El disruptor tembló levemente en la mano de Gottyan, mientras él se tambaleaba al borde de la decisión. Cordelia, sin apenas respirar, vio que sus ojos se humedecían. No se llora por los vivos, pensó, sino por los muertos; en ese momento, mientras Vorkosigan todavía dudaba, supo que Gottyan pretendía disparar.
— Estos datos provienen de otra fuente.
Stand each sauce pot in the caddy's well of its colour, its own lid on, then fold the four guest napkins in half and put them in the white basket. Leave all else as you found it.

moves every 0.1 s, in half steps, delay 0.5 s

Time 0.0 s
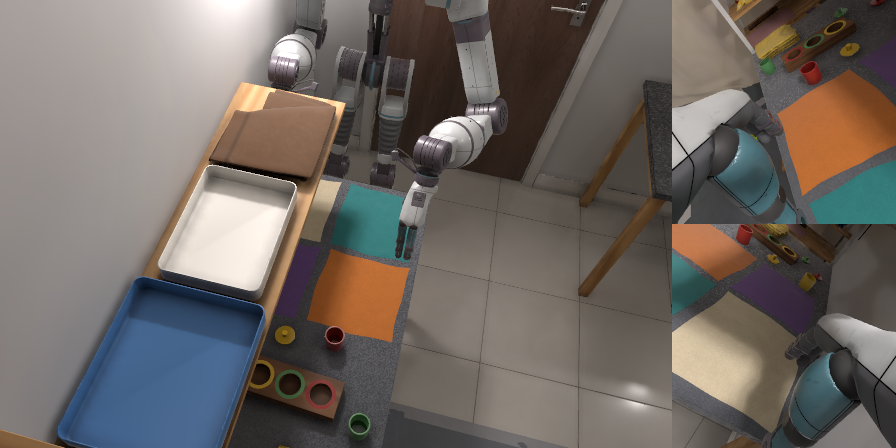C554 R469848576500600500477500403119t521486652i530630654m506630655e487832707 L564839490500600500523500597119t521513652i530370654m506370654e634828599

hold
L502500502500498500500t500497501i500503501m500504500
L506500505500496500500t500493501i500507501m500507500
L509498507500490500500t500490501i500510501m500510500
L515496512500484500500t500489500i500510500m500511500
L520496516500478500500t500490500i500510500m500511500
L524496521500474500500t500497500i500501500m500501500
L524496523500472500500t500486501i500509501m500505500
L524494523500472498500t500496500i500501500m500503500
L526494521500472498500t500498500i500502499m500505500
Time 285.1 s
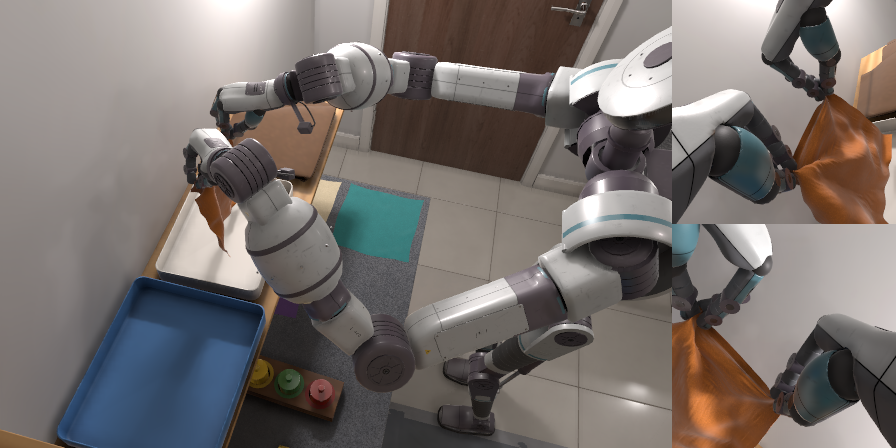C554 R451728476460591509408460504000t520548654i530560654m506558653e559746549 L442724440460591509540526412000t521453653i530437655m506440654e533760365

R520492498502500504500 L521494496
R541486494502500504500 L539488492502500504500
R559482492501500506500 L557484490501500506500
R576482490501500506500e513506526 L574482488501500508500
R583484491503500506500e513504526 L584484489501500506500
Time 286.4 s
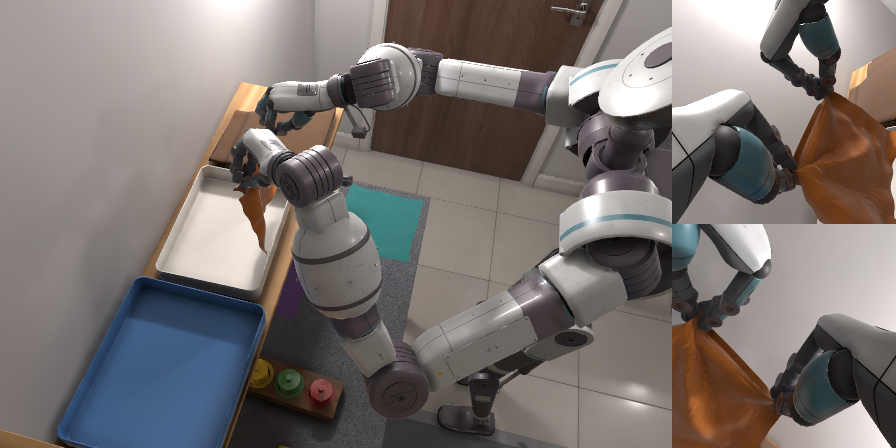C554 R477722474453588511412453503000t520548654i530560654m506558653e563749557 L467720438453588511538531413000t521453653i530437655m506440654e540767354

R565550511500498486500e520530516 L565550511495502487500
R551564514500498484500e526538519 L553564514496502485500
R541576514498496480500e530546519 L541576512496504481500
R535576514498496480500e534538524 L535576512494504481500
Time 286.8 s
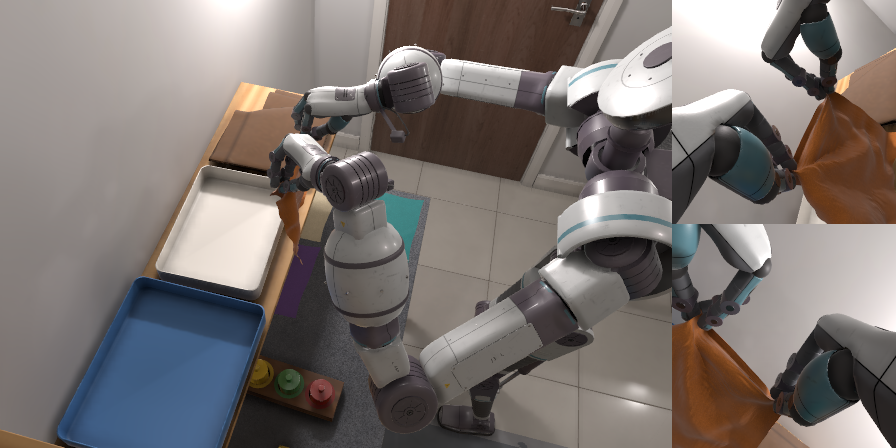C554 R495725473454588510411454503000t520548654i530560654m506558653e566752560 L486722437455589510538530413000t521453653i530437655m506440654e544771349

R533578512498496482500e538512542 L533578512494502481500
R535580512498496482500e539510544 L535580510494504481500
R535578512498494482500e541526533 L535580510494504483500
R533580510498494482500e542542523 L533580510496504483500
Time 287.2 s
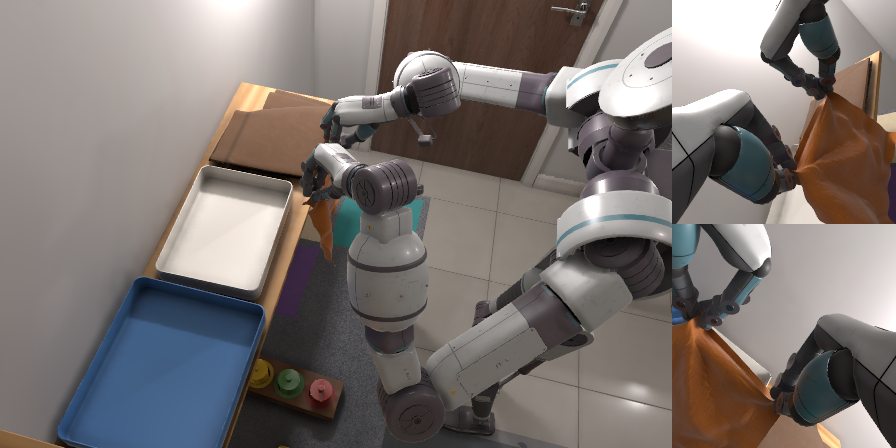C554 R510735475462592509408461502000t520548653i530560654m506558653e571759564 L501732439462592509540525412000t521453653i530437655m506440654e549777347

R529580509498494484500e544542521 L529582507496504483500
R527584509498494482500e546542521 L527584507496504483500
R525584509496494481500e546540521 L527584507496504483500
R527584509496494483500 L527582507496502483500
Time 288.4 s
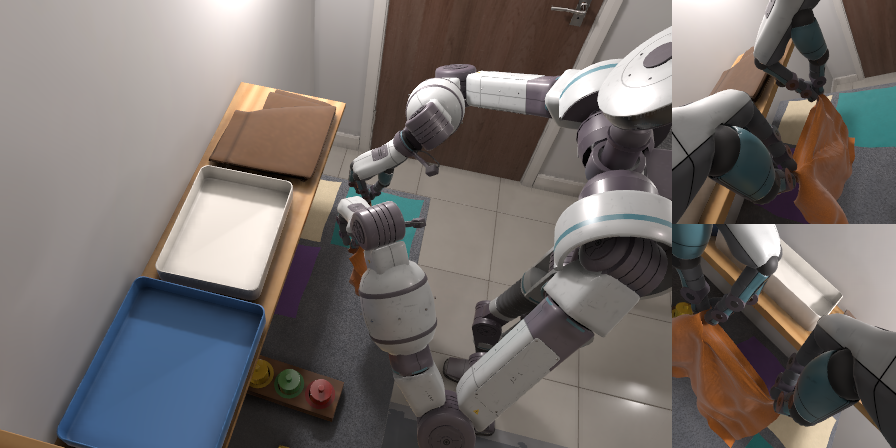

Alzó su aturdidor, apuntó con cuidado, y descargó una andanada. Zumbó débilmente, pero fue suficiente para que Gottyan, que volvió la cabeza ante el súbito movimiento, cayera de rodillas. Vorkosigan se abalanzó hacia el disruptor, y luego lo despojó del arco de plasma y lo derribó al suelo.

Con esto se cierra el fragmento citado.